The US Court of Appeals has ruled that most of US President Donald Trump’s global tariffs are illegal. Image source: Adobe Stock
The US Court of Appeals has ruled that most of US President Donald Trump’s global tariffs are illegal. Image source: Adobe Stock

The US Court of Appeals has ruled that most of US President Donald Trump’s global tariffs are illegal, FreightWaves reported.

The appeals court’s decision found that Trump had exceeded his authority in imposing the tariffs, the 29 August report said.

The ruling could affect Trump’s wide-ranging reciprocal tariffs announced on 2 April, as well as tariffs imposed on China, Canada and Mexico aimed at putting pressure on those countries to curb shipments of fentanyl into the USA, FreightWaves wrote.

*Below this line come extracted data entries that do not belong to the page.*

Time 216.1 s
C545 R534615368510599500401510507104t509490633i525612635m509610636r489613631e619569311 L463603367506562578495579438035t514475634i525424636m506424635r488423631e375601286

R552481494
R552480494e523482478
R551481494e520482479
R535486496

The court has allowed the tariffs to remain in place until 14 October to give the administration time to appeal to the US Supreme Court.

Trump’s administration had relied on the International Emergency Economic Powers Act (IEEPA) to argue that the president could impose country-specific tariffs at any level if deemed necessary to address a national emergency, the report said.

The appeals court’s decision upheld a ruling in May from the Court of International Trade, which had also rejected Trump’s argument that his global tariffs were permitted under the IEEPA, the BBC wrote.

Posting on Truth Social after the decision, Trump called the appeals court “highly partisan” and described the ruling as a “disaster” for the country, the 30 August report said.

The IEEPA, which has repeatedly been deployed by Trump during both his terms in office, grants a US president significant authority to respond to a national emergency or a major threat from overseas.

In its ruling, the appeals court stated that the emergency law “did not give the president wide-ranging authority to impose tariffs”.

The IEEPA “neither mentions tariffs (or any of its synonyms) nor has procedural safeguards that contain clear limits on the President’s power to impose tariffs”, it said.

When announcing his global tariffs, Trump claimed that a trade imbalance was harmful to US national security and was therefore a national emergency.

However, the court ruled that imposing tariffs was not within the president’s mandate, and “the power of the purse (including the power to tax) belongs to Congress”, the BBC wrote.

In addition to being a significant setback to Trump’s agenda, the federal appeals court ruling could have an immediate impact on the US economy, with knock-on impacts felt in global markets, the report said.

“Businesses are going to be subject to uncertainty,” Dr Linda Yueh, an economist at Oxford University and the London Business School, told BBC Radio 4’s Today programme.

If the Supreme Court reverses the federal appeals court decision and sides with the Trump administration, it could set a precedent that emboldens the president to use the IEEPA more aggressively than he has done so far, according to the report.

The case was likely to proceed to the highest US court, a challenge that Trump indicated on Truth Social, the BBC wrote.